Even as the economy continues to grow sluggishly, Nestle Pakistan announced another year of record breaking profits, which grew by 13.5% to reach Rs4.7 billion – or about Rs102.94 per share – on the back of a 26% increase in revenues, which reached Rs64.8 billion.
Nestle, which announced its annual results for the financial year ending December 31, 2011 on Wednesday, is already the largest food company in Pakistan by almost any measure. It has the dominant market share in several of the product lines in which it competes. And yet the company’s management still feel that there is plenty of room for growth.

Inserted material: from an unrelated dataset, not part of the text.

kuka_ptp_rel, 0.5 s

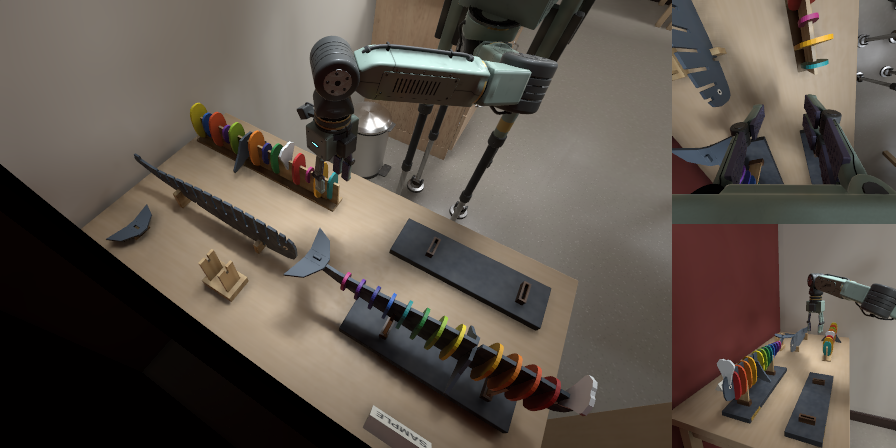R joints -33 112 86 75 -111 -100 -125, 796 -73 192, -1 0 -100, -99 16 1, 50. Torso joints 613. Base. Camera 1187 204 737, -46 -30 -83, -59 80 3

Managing Director Ian Donald – a South African national who has been with the global parent company for 40 years – believes the key for Nestle to grow in Pakistan is primarily by growing the packaged foods market.
“Take the example of yoghurt. We are 80% of the market when it comes to packaged yoghurt. But that packaged segment is only 2% of the total market,” he said in an interview with The Express Tribune. “So it doesn’t really matter what our market share is. We need to grow the whole packaged segment.”
A key constraint to growing that segment, however, seems to be the limited purchasing power of the ordinary Pakistani consumer. “Our single biggest challenge is how to get the right quality product to the consumer at a price that they can afford,” said Donald.
Over the past year, inflation has not helped matters. While Nestle’s global food portfolio is highly diversified, in Pakistan it focuses heavily on milk and dairy products. As milk prices continue to rise by more than 20% a year, the company has not been able to pass on the entirety of that effect to its customers. This is at least partially reflected in its gross profit margins, which shrank by 1.2% to 25.8% in 2011. Energy costs have continued to go up as well. Nonetheless, the company was able to grow the volume of products sold by a healthy 12%.
Nestle’s management say that they have been able to retain relative stability in profit margins by cutting costs and finding efficiencies wherever possible.
“We have a lean mindset,” said Giuseppe Bonanno, the company’s head of finance and control in Pakistan. The company’s operating costs are certainly lower than most of its competitors. For instance, Nestle’s logistics costs are about 12% of revenues, compared to between 18% and 19% for both Unilever Pakistan and Engro Foods, two of its biggest competitors. Part of the advantage is economies of scale: Nestle about as big as both of its rivals combined. But part of it, said Donald, is that the company invests heavily in its infrastructure. In 2011, the company invested about Rs8.9 billion in building up its capacity.
Nestle already has a gigantic infrastructure in Pakistan. The company collects milk from over 190,000 farmers spread out over an area of about 145,000 square kilometers.
Another part of its growth strategy seems to be augmenting and developing its existing brands rather than adding newer brands to its line-up in Pakistan. “We cannot afford to invest in too many brands because we cannot grow all of them,” said Donald.
However, the company has introduced brands such as Nido Bunyad, which is a powdered milk product targeted to the rural consumer at a price that is competitive with non-packaged milk.
The rural economy seems to be a key market for Nestle. “It seems to us that the rural economy is growing faster than the urban economy. However, we are also consciously driving growth in the rural markets,” said Donald.
The company identifies its fastest growing markets as Peshawar, Multan and areas that it describes as “peri-urban”, areas that lie on the outskirts of most large cities and form a part of its metropolitan area.
Nestle’s growth in Pakistan has been a mixture of both organic as well as through acquisitions. When asked about whether Nestle might pursue acquisitions in the future, Donald replied: “We are always open to considering opportunities.”
As part of its plan over the next three years, the company will spend about 320 million Swiss Francs in growing its presence in Pakistan.
Published in The Express Tribune, February 9th, 2012.